Reading is an intimate experience, and this is the chance for you to offer a sneaky-peak of the person behind the words. If you are a multi-genre author, you will want to tweak this page to be appropriate for the type of book you are writing.

For example: If you are writing a dark, dystopian thriller you may want a bio and photograph that reflects this. You may favour an author photograph with dark elements, your expression serious. That same About The Author page probably won’t tick the boxes for a children’s book.

Example of mine below:

Copyright Permissions

If you have sought permission to reproduce copyrighted material from elsewhere, it should be cited here (this sometimes appears in the front matter). This has not applied to me thus far but if you have used copyrighted material in your book, you should definitely include this page.

Discussion Questions

Depending on the type of book, you may want a section dedicated to thought-provoking questions about the book. This could be used for discussion in book clubs or in an academic context. I have not used this in any of my own books to date. Although in my Adventure Quest series, I have a section in each book called Character Profiles which gives a little more background on the key characters.

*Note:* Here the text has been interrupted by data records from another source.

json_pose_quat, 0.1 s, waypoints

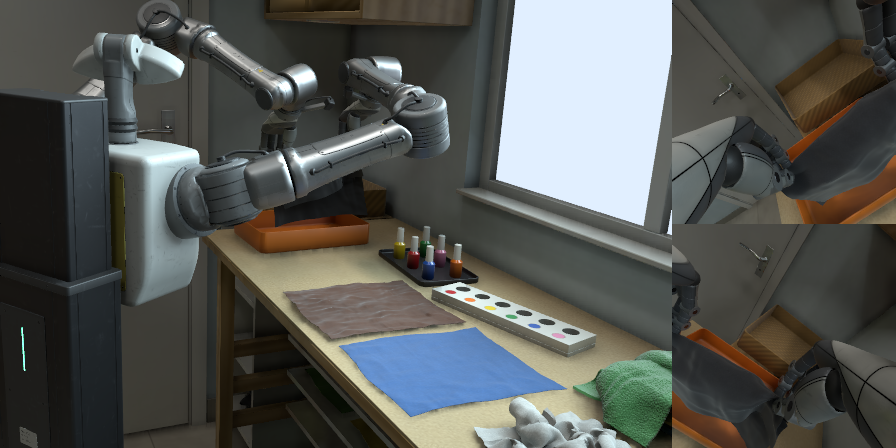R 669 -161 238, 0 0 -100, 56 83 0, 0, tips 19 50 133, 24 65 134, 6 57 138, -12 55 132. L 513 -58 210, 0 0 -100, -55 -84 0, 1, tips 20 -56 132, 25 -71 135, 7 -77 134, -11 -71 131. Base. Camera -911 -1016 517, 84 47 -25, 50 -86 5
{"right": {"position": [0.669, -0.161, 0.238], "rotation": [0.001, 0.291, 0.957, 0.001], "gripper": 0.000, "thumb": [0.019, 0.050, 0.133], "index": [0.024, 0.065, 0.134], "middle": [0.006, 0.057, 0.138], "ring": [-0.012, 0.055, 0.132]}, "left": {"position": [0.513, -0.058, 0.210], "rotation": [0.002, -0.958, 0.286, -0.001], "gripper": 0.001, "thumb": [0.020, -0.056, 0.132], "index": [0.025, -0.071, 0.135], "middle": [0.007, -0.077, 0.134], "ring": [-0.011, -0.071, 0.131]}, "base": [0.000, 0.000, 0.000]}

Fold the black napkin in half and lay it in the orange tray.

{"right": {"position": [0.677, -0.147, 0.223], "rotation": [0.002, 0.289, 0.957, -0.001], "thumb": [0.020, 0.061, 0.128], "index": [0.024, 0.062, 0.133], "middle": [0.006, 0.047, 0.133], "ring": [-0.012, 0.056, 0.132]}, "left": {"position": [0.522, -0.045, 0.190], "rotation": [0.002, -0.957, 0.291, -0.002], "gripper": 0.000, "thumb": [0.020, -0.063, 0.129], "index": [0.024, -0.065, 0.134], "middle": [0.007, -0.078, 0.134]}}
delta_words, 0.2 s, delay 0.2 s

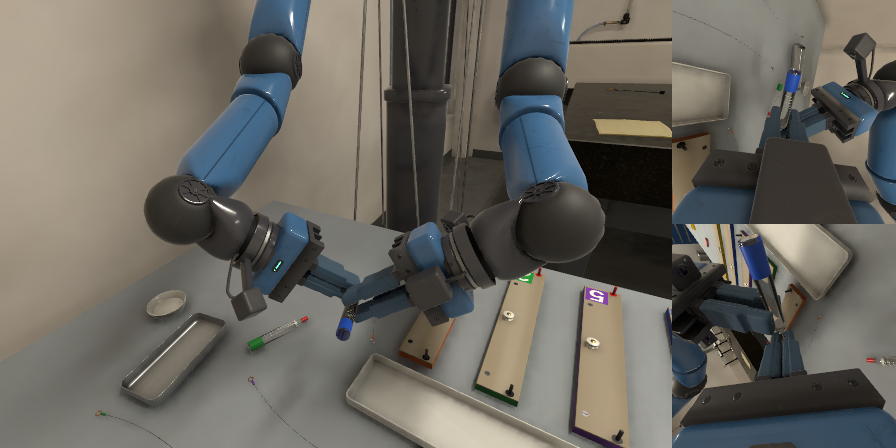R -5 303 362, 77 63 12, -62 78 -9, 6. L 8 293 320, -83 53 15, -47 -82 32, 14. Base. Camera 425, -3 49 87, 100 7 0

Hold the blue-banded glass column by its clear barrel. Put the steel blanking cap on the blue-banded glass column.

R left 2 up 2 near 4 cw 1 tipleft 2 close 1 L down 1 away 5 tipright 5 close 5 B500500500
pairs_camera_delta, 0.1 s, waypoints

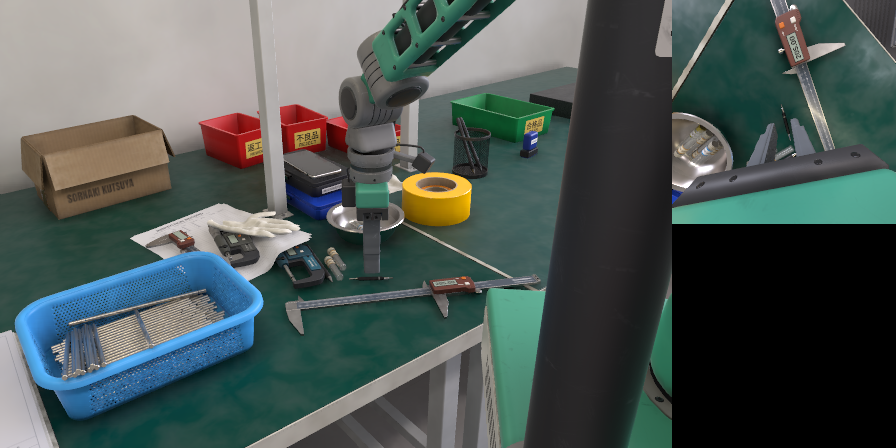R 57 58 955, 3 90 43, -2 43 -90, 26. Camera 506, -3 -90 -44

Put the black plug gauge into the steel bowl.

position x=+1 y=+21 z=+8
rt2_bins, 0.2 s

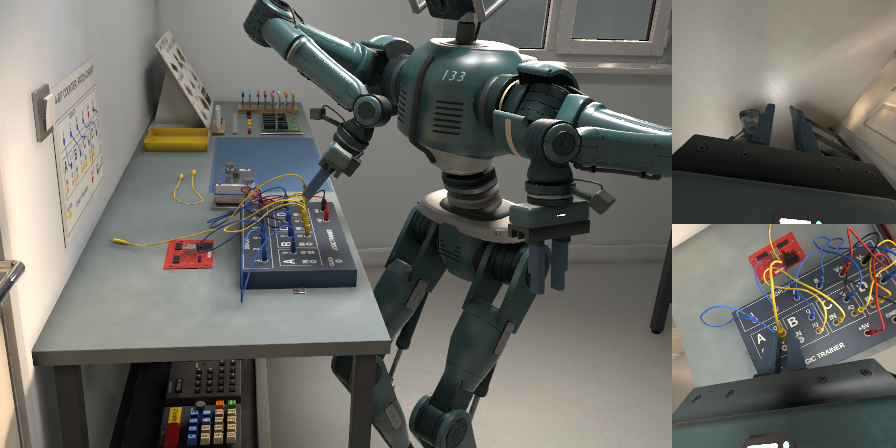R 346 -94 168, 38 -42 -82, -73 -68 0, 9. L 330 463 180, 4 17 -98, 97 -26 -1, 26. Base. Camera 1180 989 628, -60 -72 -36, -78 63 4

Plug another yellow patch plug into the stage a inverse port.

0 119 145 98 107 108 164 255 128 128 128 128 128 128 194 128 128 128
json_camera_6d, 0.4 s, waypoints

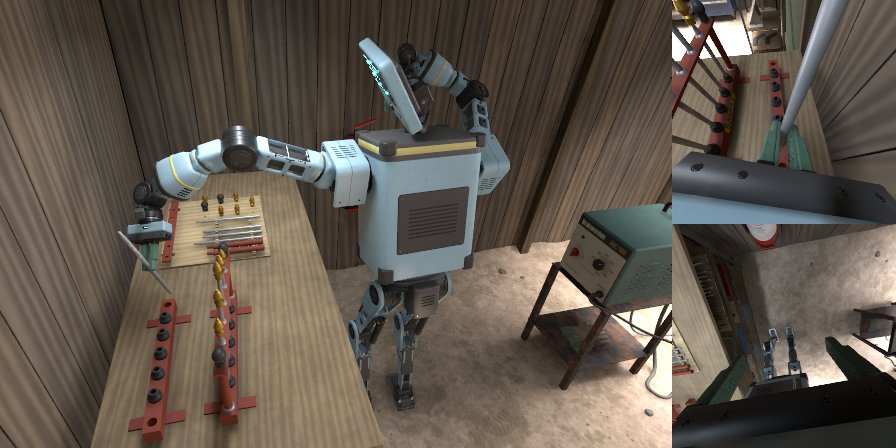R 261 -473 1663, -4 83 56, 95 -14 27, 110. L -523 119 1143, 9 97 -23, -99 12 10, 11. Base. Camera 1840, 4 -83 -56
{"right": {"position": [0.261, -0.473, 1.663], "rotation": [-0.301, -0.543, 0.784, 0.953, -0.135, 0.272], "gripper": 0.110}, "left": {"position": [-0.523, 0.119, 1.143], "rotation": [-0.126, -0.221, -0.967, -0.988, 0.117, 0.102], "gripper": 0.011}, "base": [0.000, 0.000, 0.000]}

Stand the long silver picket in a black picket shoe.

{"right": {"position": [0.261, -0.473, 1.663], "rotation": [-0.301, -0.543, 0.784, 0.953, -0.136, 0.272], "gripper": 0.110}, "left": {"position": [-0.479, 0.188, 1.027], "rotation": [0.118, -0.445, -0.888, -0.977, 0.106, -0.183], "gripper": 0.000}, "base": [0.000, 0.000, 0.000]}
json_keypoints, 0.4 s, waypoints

More relevant for non-fiction books, the Appendix is the place where information deemed too ‘heavy’ for the main body can be placed for reference by the reader. The appendix may contain a lengthy supporting document, tables of statistics, etc.

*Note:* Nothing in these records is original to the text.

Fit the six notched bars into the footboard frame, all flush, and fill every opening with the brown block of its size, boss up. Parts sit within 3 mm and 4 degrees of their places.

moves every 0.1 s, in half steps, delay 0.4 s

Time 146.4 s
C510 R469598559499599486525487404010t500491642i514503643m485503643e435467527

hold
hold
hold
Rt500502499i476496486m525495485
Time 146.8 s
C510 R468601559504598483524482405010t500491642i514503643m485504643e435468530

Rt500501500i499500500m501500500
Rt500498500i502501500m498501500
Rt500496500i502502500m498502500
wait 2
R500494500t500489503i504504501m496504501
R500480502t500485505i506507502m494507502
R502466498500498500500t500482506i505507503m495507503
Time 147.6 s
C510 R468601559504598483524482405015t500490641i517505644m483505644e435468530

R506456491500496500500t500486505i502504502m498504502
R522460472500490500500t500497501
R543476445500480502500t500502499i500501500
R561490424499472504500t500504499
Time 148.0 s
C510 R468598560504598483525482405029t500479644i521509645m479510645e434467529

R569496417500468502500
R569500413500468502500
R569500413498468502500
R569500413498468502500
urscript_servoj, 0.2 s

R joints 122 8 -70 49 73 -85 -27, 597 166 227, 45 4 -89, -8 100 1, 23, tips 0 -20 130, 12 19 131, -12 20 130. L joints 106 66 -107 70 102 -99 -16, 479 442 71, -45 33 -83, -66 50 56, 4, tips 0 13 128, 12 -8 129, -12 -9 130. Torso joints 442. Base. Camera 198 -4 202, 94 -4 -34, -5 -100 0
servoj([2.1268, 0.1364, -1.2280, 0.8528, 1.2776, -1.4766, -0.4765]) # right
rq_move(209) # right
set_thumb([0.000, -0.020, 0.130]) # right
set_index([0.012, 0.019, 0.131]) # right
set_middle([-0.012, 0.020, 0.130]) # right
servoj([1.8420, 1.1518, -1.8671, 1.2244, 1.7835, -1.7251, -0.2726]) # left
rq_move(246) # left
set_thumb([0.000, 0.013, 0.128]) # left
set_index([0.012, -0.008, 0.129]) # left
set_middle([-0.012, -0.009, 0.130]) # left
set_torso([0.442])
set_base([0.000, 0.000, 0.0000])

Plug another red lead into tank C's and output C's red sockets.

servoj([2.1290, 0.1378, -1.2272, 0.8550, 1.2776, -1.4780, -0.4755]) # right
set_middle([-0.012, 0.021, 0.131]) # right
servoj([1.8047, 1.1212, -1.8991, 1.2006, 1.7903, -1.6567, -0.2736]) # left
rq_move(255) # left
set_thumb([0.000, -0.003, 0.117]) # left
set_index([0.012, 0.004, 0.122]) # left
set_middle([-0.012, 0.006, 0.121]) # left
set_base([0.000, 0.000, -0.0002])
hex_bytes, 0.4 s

A chronology or timeline can be used to list events in a sequential order. Only relevant where the narrative of the book presents events outside the natural chronology and/or the sequence is deemed to be important.

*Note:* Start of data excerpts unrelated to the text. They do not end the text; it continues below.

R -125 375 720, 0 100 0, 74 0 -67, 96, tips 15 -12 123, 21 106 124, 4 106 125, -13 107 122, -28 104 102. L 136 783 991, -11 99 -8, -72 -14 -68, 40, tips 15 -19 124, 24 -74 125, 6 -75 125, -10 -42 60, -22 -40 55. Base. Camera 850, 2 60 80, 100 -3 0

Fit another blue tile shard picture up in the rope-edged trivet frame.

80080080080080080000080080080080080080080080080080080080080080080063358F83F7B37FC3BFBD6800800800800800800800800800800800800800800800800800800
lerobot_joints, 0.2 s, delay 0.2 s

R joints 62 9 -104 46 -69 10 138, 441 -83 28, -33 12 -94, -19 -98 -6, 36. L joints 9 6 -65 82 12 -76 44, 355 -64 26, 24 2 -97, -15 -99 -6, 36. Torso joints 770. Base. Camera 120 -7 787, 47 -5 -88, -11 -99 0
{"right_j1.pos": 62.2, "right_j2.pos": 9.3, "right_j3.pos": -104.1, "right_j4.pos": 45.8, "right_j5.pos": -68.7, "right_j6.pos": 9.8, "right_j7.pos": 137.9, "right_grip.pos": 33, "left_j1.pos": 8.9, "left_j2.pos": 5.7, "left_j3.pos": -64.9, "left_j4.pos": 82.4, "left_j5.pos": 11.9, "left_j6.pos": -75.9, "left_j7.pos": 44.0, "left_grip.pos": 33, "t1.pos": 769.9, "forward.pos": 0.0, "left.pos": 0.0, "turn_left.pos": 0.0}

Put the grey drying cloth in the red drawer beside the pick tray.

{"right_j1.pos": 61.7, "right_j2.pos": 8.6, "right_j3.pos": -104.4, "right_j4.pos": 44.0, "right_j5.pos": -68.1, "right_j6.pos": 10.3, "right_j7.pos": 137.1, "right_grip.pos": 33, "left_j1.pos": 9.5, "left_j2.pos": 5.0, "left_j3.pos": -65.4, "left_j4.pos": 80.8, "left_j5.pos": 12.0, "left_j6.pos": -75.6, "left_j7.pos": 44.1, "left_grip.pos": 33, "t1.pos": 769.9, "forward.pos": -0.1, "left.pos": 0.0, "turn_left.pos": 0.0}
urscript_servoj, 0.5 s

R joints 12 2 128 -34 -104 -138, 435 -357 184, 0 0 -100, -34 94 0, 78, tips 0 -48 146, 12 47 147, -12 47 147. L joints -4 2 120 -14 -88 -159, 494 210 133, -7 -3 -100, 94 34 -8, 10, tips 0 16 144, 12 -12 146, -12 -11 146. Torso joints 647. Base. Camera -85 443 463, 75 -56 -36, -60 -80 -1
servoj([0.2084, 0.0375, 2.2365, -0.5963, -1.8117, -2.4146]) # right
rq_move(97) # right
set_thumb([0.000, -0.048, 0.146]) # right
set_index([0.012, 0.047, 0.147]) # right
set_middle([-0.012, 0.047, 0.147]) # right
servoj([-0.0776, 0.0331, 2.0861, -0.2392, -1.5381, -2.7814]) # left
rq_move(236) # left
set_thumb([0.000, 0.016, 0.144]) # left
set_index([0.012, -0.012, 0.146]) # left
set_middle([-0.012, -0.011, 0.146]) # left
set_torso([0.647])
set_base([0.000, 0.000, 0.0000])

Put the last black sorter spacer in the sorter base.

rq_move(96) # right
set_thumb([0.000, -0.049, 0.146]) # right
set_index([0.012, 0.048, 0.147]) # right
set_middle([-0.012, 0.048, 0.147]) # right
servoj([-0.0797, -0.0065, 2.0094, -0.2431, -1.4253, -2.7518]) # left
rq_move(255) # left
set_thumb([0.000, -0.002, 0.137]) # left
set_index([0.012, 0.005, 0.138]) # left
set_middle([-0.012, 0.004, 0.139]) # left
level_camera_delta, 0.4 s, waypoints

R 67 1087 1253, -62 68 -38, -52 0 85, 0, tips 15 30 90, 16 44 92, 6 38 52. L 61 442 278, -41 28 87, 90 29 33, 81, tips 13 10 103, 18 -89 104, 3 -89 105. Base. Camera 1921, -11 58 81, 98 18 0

Notes which relate to specific passages of the text and are referenced using superscripts in the body. More applicable to non-fiction.


Definitions of terms or acronyms used in the body of the text which a novice to the subject matter may be unfamiliar with should go here. I used a Glossary of Terms in my FPL book as a lot of the terminology used could be ambiguous or confusing to newcomers.


Often used in non-fiction, the Index is a list of terms and phrases which occur in the text’s body alongside their corresponding page references, to show all the places in the book where these terms can be found. The terms of an Index are in alphabetical order.

Bibliography / Reference List

A breakdown of all the sources cited in the work. This is a formal list and should follow a style manual.

Additional Contact

This is not one you will see on many Back Matter content lists but, as a new and/or self-published author, you will want to appeal to your readers to leave reviews of your book. You will also want to acquire their contact information for your on-going marketing strategy.

I personally do this over two pages, one dedicated to the importance of customer reviews for authors and another one with my social media links so they can get in touch. The latter provides an opportunity to acquire readers’ details which can be used to communicate the release of future books and/or inform them of any price changes/promotions/giveaways you may be doing as part of your marketing strategy.


The above lists are not exhaustive. Remember, it is your book. You can do whatever you want with it.

My advice is to adapt your front and back matter to each book you write. You want to strike the balance between not having a book so bare that it looks unprofessional, but simultaneously not cramming it so full of junk that you increase your print costs for no tangible gain.